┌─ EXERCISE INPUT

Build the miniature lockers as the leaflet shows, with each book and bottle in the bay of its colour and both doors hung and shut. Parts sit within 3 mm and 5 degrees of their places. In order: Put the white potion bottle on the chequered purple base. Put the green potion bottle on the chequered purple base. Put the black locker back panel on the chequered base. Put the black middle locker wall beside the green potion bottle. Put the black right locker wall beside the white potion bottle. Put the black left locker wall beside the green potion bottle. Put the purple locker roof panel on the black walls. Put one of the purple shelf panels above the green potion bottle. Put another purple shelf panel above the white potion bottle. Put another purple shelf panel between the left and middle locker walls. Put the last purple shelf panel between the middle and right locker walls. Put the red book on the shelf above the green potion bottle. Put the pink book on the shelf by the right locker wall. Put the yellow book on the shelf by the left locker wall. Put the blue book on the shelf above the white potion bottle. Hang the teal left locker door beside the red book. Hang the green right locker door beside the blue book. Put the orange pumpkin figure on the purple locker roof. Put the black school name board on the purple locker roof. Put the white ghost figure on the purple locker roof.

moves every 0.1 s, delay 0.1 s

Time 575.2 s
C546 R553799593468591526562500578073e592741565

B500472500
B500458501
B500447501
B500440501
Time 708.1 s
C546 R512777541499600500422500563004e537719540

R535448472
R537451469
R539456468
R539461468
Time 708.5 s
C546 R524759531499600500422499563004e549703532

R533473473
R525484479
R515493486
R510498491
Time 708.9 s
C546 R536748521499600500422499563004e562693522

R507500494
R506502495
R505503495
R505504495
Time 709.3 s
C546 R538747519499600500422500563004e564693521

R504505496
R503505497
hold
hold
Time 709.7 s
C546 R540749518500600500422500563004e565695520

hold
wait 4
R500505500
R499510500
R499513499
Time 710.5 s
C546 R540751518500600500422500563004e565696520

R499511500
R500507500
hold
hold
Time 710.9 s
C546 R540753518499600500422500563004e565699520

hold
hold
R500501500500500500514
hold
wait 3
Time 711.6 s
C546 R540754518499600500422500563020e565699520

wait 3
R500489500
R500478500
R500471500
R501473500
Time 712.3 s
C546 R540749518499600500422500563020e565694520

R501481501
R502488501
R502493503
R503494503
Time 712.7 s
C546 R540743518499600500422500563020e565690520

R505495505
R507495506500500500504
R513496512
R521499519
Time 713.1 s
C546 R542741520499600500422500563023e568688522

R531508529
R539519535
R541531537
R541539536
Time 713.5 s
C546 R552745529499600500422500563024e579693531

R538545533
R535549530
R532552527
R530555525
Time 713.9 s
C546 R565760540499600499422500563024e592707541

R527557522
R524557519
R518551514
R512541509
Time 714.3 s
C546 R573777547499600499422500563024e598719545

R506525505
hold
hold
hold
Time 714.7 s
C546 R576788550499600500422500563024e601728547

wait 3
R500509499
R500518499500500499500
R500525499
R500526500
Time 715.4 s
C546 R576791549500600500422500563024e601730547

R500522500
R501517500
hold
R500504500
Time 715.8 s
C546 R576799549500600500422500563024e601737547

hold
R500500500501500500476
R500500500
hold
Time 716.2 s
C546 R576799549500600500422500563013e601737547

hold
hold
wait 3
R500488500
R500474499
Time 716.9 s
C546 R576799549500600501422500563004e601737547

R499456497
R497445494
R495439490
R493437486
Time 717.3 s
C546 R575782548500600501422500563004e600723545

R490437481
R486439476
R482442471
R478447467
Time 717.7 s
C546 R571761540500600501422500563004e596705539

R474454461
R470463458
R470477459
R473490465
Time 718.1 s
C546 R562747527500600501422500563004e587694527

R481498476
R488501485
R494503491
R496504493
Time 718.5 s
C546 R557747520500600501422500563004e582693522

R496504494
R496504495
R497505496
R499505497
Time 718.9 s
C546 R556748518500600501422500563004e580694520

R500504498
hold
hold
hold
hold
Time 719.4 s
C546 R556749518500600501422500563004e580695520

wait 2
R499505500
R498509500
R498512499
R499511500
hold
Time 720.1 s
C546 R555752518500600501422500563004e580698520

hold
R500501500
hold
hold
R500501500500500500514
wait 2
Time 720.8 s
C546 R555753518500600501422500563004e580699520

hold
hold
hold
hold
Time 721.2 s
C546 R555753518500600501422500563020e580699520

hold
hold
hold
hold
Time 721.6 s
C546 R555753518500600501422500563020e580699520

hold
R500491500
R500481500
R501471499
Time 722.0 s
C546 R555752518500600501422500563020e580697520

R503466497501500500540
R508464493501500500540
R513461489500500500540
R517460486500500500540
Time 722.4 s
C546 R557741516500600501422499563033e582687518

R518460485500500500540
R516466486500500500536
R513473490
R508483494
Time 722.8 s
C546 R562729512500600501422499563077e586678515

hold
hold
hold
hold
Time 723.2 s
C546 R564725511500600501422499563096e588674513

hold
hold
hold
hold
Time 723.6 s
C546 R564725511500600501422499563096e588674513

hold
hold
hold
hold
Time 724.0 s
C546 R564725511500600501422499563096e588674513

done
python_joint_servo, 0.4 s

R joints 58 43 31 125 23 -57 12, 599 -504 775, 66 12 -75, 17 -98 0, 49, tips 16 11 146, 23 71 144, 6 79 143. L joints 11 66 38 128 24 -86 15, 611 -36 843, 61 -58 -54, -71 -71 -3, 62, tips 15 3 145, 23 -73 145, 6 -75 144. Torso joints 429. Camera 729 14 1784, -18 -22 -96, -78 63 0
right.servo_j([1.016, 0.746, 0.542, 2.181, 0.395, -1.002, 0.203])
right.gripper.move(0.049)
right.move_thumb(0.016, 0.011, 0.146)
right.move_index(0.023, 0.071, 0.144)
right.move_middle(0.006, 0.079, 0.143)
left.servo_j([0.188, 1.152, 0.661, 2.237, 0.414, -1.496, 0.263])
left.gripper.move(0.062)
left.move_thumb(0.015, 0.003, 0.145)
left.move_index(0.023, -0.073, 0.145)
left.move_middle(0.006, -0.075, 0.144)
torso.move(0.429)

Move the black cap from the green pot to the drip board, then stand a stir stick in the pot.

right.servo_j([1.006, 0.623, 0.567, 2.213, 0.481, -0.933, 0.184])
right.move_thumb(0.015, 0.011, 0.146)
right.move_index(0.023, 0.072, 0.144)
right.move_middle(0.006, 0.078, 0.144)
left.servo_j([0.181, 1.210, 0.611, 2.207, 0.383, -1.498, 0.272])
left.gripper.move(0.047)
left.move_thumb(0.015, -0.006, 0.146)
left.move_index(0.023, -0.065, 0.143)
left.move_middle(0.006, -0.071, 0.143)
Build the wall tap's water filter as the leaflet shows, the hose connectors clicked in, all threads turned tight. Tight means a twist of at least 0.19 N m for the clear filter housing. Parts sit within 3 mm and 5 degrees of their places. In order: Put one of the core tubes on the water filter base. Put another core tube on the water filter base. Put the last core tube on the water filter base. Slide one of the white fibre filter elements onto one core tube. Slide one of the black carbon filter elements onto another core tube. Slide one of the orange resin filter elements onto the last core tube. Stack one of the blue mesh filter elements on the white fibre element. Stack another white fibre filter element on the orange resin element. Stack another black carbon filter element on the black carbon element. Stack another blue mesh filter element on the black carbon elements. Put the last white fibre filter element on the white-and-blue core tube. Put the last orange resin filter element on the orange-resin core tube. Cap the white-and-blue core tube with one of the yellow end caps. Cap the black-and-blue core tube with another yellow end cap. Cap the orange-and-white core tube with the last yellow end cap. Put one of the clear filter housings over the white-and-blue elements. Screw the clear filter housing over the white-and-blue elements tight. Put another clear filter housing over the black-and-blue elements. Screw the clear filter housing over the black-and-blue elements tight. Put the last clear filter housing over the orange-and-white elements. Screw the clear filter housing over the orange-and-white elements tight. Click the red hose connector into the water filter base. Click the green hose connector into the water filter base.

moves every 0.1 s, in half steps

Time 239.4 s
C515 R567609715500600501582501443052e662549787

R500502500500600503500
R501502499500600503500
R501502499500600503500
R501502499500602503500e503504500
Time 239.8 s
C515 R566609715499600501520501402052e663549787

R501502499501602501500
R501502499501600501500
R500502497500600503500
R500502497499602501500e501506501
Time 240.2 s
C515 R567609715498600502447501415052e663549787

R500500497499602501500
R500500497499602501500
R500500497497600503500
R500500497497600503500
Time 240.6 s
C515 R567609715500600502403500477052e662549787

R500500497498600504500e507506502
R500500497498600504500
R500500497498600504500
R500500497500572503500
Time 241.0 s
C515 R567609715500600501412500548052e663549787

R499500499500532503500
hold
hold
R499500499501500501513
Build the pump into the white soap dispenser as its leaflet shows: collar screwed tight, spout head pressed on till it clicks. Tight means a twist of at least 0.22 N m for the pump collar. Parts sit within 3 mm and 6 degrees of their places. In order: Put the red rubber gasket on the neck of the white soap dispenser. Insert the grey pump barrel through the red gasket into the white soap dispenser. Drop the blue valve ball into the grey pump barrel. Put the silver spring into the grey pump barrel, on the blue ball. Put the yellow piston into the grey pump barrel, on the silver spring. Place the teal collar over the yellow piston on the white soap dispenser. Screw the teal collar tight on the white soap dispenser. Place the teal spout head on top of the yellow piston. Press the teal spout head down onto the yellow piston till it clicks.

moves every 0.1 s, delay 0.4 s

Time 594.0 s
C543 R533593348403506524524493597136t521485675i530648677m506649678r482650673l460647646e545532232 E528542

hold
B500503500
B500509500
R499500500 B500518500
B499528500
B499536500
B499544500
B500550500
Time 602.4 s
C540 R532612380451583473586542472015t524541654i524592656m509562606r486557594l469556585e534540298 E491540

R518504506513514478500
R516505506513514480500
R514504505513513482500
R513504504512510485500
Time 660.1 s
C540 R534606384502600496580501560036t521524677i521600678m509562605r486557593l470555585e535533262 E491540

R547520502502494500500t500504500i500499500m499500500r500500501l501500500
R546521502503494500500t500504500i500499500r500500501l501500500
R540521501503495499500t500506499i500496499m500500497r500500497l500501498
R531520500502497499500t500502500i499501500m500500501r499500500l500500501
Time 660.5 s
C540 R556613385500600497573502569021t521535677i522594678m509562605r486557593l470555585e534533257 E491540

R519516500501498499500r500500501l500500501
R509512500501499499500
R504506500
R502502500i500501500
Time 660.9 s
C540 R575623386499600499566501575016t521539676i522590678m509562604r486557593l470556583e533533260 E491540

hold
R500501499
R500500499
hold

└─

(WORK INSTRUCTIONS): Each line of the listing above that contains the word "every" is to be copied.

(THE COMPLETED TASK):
moves every 0.1 s, delay 0.1 s
moves every 0.1 s, in half steps
moves every 0.1 s, delay 0.4 s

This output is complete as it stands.